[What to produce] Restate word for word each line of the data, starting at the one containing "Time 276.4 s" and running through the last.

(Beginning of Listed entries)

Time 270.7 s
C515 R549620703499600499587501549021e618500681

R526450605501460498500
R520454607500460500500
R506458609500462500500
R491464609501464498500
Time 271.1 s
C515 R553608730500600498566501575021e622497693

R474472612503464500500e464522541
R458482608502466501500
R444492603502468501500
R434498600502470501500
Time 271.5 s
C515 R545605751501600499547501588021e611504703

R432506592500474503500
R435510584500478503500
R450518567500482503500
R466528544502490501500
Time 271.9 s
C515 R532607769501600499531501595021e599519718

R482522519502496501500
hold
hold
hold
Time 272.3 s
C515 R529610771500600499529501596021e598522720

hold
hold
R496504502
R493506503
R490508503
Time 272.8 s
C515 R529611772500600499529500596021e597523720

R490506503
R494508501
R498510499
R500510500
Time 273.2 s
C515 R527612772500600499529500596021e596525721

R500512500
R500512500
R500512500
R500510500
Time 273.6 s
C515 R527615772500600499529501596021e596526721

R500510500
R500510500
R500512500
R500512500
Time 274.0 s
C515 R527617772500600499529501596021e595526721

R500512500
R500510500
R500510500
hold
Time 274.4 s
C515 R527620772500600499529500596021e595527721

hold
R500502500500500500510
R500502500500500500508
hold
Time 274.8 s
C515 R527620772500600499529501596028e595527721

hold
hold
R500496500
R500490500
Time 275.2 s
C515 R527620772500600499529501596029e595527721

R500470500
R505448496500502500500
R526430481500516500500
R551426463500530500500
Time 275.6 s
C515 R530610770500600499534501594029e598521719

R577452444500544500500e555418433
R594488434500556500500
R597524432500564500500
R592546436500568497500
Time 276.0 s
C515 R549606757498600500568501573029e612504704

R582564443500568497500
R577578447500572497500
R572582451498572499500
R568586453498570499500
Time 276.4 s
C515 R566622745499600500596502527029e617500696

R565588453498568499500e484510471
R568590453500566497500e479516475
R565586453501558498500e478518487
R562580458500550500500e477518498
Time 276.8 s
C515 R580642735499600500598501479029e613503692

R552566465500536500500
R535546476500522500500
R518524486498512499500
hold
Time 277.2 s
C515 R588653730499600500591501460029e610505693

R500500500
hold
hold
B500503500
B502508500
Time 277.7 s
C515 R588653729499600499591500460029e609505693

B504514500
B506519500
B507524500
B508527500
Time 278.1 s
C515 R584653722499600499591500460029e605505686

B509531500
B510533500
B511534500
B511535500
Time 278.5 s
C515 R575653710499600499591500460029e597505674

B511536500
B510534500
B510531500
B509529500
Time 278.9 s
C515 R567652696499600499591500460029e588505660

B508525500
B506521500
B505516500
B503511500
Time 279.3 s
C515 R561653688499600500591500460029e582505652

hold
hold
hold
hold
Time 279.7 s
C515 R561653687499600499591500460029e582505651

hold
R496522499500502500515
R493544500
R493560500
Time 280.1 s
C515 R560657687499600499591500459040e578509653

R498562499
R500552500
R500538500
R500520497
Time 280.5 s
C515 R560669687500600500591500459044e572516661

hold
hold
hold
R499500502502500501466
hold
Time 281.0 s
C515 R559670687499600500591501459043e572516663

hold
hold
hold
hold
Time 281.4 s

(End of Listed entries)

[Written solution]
Time 276.4 s
C515 R566622745499600500596502527029e617500696

R565588453498568499500e484510471
R568590453500566497500e479516475
R565586453501558498500e478518487
R562580458500550500500e477518498
Time 276.8 s
C515 R580642735499600500598501479029e613503692

R552566465500536500500
R535546476500522500500
R518524486498512499500
hold
Time 277.2 s
C515 R588653730499600500591501460029e610505693

R500500500
hold
hold
B500503500
B502508500
Time 277.7 s
C515 R588653729499600499591500460029e609505693

B504514500
B506519500
B507524500
B508527500
Time 278.1 s
C515 R584653722499600499591500460029e605505686

B509531500
B510533500
B511534500
B511535500
Time 278.5 s
C515 R575653710499600499591500460029e597505674

B511536500
B510534500
B510531500
B509529500
Time 278.9 s
C515 R567652696499600499591500460029e588505660

B508525500
B506521500
B505516500
B503511500
Time 279.3 s
C515 R561653688499600500591500460029e582505652

hold
hold
hold
hold
Time 279.7 s
C515 R561653687499600499591500460029e582505651

hold
R496522499500502500515
R493544500
R493560500
Time 280.1 s
C515 R560657687499600499591500459040e578509653

R498562499
R500552500
R500538500
R500520497
Time 280.5 s
C515 R560669687500600500591500459044e572516661

hold
hold
hold
R499500502502500501466
hold
Time 281.0 s
C515 R559670687499600500591501459043e572516663

hold
hold
hold
hold
Time 281.4 s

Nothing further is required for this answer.